Вдруг в траве чудо — черепаха, самая настоящая, втянула голову и лапки, притаилась. Возвращаемся торжественно домой, все горести забыты — несем черепаху. Дома привязываем ее (как — уже не помню) в саду среди травы, ставим водичку, даем ей какую-то кашку. Черепаха начинает передвигаться, и довольно активно, уже и веревочка куда-то делась. Разыскиваем среди густой травы, волнуемся, все-таки удивительная находка. Вспоминаю гомеровский III гимн к Гермесу, когда сей плут находит черепаху и радуется «знаменью», полезной для него находке (все-таки Баба человек ученый). Правда, многославный Гермес распотрошил бедную черепаху ножом из «седого железа», приладил к панцирю семь струн из овечьих кишок, сделал звонкую лиру и обменял ее у Аполлона на стадо коров, украденных им у бога.

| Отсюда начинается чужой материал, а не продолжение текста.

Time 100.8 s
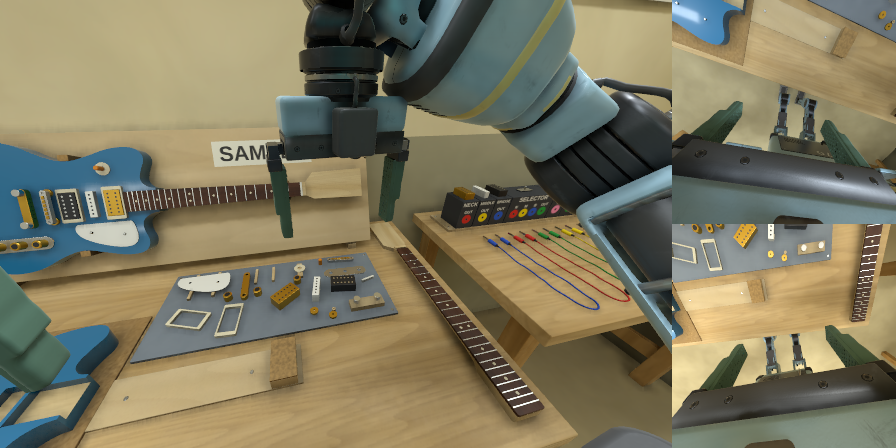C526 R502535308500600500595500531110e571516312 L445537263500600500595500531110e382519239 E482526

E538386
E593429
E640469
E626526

Мы — добрые, нам бы черепаху накормить. Но, видно, свобода важнее корма из рук человека. На третий день черепаха окончательно исчезает. Откуда она взялась, куда делась, загадка.
На даче среди настоящего густого леса — ели, сосны, рябина, березы, цветущие кустарники, грибы-зонтики с огромными плоскими шапочками величиной с тарелку, синюшки, действительно какого-то сине-лилового цвета, мухоморы. Мы их, конечно, не собираем, но дядя Ваня их жарит и ест, ничего, остается жив. Однажды Володя Бибихин с дочкой Ренатой набрали целый пакет синюшек. Не знали, куда потом их деть. Рената, на год старше Леночки, серьезная девица, в руках облезлая матерчатая обезьяна. Сажает ее на диван. Я вежливо спрашиваю, как зовут эту явно любимую игрушку. Рената в ответ басом: «Доктор Мартин Хайдеггер». Вот так, ни больше ни меньше. Знает, что отец все говорит о Хайдеггере, переводит, пишет о нем. А она запомнила.

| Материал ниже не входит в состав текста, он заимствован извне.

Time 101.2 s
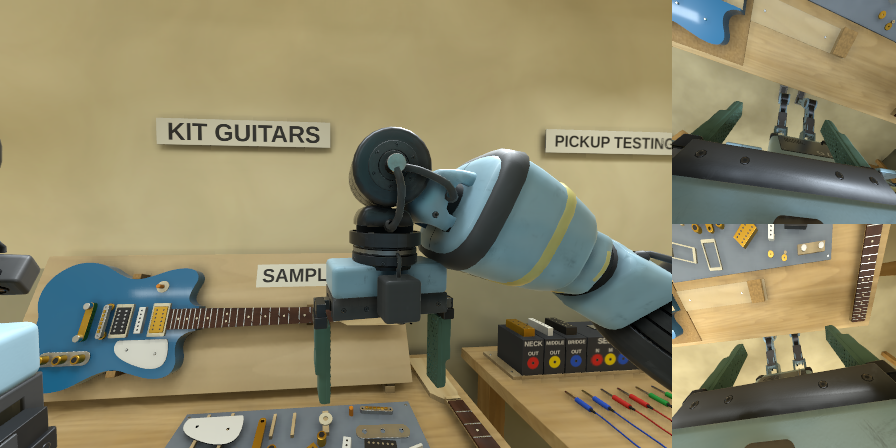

Жаркий день, даже на Хрипаньку-речушку идти тяжело, никто не хочет, дома прохладнее. А вот Леночке хорошо бы поплескаться в водичке. Раскладываем детский бассейн, наливаем воду, и наш младенец уже резвится. Брызги летят во все стороны, радуется Леночка, рады все ее игрушки, особенно резиновый крокодил, прильнувший к бассейну. Страшный, но любимый. От удовольствия Леночка начинает распевать на какой-то свой мотив с совершенно не понятными никому словами песенку, без конца и без начала. Из окна смотрит пожилой родственник Майи Николаевны, некто Василий Васильевич, прислушивается и спрашивает меня: «Это она на кавказском языке поет?» Так Лена изобрела свой кавказский язык.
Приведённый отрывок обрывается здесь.